Since training data is not unlimited, even a true model may have \(w_i=0\), the MSE cost \(\sum^N_{i=1} \| w^Tx -y \|^2\) is likely not bottom at \(w_i=0\). When we add L0 regularization, we add a constant \(\lambda\) to the MSE cost except at \(w_i=0\) which has 0 regularization cost. The total cost shift upward to the green line with the exception at the green dot which remain unchanged.

Without regularization, the optimized \(w\) is at the orange dot. With L2 regularization, we may shift the orange dot slightly to the left. However, with a L0 regularization, we can move the optimal point to the green dot subject to the value of \(\lambda\).

Marginal loss (Hinge loss)

Let’s consider a problem to create a boundary to separate the green and red dots below. With a linear regression with MSE cost function, we create a red line to divide the green dots from the red dots. If \(wx_i - y_i > 0\), it is classified as green. As shown 3 green dots will be mis-classified.

MSE cannot provide an optimal solution (the blue line) because it mis-calculates the cost value. At point \(x_i\), it should be already classified correctly but yet it contributes \(d^2\) to its cost function. Hence, for classification problem, we need a cost function that does not penalize when a good decision is make.

For example, for the green dots, if \(wx_i \geq 1\), the penalty should be set to 0 and we start counting penalty when \(wx_i < 1\).

The mathematical equation for Hunge loss is formated as:

\[J(W) = \sum^N_{i=1} max(0, 1 - y^i wx^i)\]

Support vector machine (SVM)

L2-regularization with hinge loss is SVM.

\[\begin{split} J(W) & = \sum^N_{i=1} max(0, 1 - y^i wx^i) + \frac{\lambda}{2} w^T w \\ \end{split}\]

The datapoint closest to the gray lines are called support vectors.
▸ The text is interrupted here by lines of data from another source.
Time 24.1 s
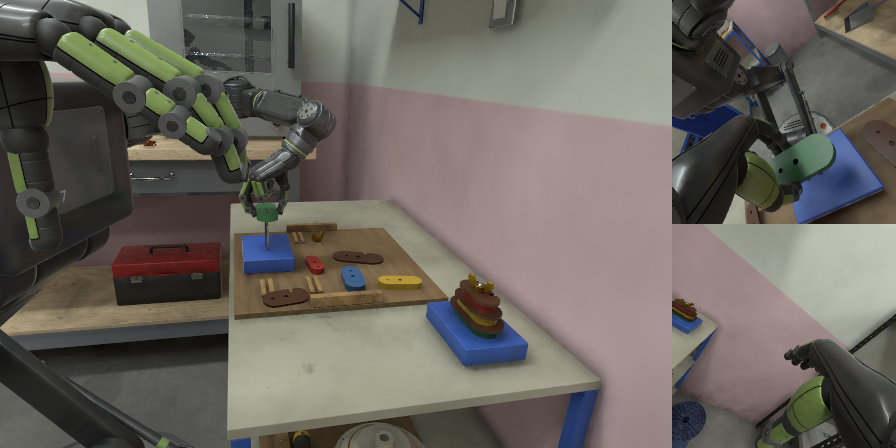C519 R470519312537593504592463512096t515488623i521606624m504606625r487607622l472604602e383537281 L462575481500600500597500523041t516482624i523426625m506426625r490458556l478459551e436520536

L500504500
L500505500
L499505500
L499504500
The optimal solution for SVM maximizes the margins between the support vectors. i.e. SVM creates the largest margin to separate both classes.

We add penalty to the cost function for points where \(y^i wx^i < 1\). i.e. points falls within the max magin.
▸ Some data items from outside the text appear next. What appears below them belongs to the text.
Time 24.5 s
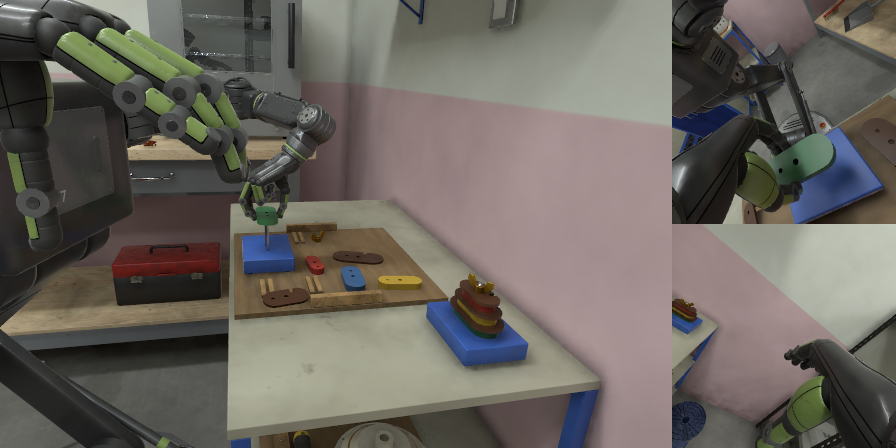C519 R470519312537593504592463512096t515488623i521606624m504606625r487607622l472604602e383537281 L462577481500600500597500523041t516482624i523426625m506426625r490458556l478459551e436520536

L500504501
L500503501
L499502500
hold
The cost function is defined as the amount of constraint violation.

To have the lowest cost, we want \(w \cdot x > 1\) with the smallest \(\| w\|\). (Assume \(y=1\), \(y= -1\) behave the same way.) The cost is reduced to:

\[\begin{split} J(W) & = \sum^N_{i=1} max(0, 1 - y^i wx^i) + \frac{\lambda}{2} w^T w \quad \quad( \frac{\lambda}{2} \| w\| ) \\ \end{split}\]

The dot product of \(w\) and \(x\) is the projection of \(w\) on \(x\). i.e. the green line.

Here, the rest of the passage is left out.